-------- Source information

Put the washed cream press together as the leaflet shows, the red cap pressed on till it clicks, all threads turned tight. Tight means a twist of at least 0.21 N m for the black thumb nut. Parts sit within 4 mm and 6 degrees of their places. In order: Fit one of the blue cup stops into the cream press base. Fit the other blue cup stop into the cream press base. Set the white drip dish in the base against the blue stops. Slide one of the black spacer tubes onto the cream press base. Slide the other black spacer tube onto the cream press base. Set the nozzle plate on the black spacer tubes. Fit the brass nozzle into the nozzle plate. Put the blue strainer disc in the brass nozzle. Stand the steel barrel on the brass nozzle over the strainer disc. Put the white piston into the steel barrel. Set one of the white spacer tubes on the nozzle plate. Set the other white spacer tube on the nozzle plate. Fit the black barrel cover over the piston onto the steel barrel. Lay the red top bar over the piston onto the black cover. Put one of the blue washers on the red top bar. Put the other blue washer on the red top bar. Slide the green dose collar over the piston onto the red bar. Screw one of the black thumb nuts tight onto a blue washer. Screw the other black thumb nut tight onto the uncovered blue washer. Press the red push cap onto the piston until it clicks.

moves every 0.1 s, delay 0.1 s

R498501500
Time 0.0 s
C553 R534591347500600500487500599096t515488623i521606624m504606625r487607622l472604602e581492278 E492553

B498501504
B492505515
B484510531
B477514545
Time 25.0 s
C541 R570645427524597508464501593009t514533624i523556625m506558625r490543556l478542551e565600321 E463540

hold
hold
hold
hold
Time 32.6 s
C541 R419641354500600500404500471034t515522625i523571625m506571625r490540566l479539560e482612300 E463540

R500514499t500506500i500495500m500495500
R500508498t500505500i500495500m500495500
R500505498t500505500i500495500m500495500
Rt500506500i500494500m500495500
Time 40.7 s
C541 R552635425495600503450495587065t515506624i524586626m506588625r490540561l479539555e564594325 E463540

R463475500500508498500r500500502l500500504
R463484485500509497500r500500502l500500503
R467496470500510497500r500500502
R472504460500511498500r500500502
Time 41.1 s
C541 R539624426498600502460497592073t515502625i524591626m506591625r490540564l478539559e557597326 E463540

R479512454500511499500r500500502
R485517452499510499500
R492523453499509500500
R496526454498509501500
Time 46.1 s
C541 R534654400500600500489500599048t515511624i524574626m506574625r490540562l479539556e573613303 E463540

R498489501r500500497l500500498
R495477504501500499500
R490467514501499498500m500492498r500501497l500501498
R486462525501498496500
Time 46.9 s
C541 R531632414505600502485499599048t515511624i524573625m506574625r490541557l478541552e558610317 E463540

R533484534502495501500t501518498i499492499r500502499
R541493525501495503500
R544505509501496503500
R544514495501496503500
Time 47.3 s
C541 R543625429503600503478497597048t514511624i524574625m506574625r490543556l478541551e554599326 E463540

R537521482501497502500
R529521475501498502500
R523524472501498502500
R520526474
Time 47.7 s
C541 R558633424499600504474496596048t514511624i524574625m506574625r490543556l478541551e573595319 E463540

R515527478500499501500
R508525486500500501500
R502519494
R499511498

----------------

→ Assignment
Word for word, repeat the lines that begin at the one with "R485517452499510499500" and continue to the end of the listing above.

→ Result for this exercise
R485517452499510499500
R492523453499509500500
R496526454498509501500
Time 46.1 s
C541 R534654400500600500489500599048t515511624i524574626m506574625r490540562l479539556e573613303 E463540

R498489501r500500497l500500498
R495477504501500499500
R490467514501499498500m500492498r500501497l500501498
R486462525501498496500
Time 46.9 s
C541 R531632414505600502485499599048t515511624i524573625m506574625r490541557l478541552e558610317 E463540

R533484534502495501500t501518498i499492499r500502499
R541493525501495503500
R544505509501496503500
R544514495501496503500
Time 47.3 s
C541 R543625429503600503478497597048t514511624i524574625m506574625r490543556l478541551e554599326 E463540

R537521482501497502500
R529521475501498502500
R523524472501498502500
R520526474
Time 47.7 s
C541 R558633424499600504474496596048t514511624i524574625m506574625r490543556l478541551e573595319 E463540

R515527478500499501500
R508525486500500501500
R502519494
R499511498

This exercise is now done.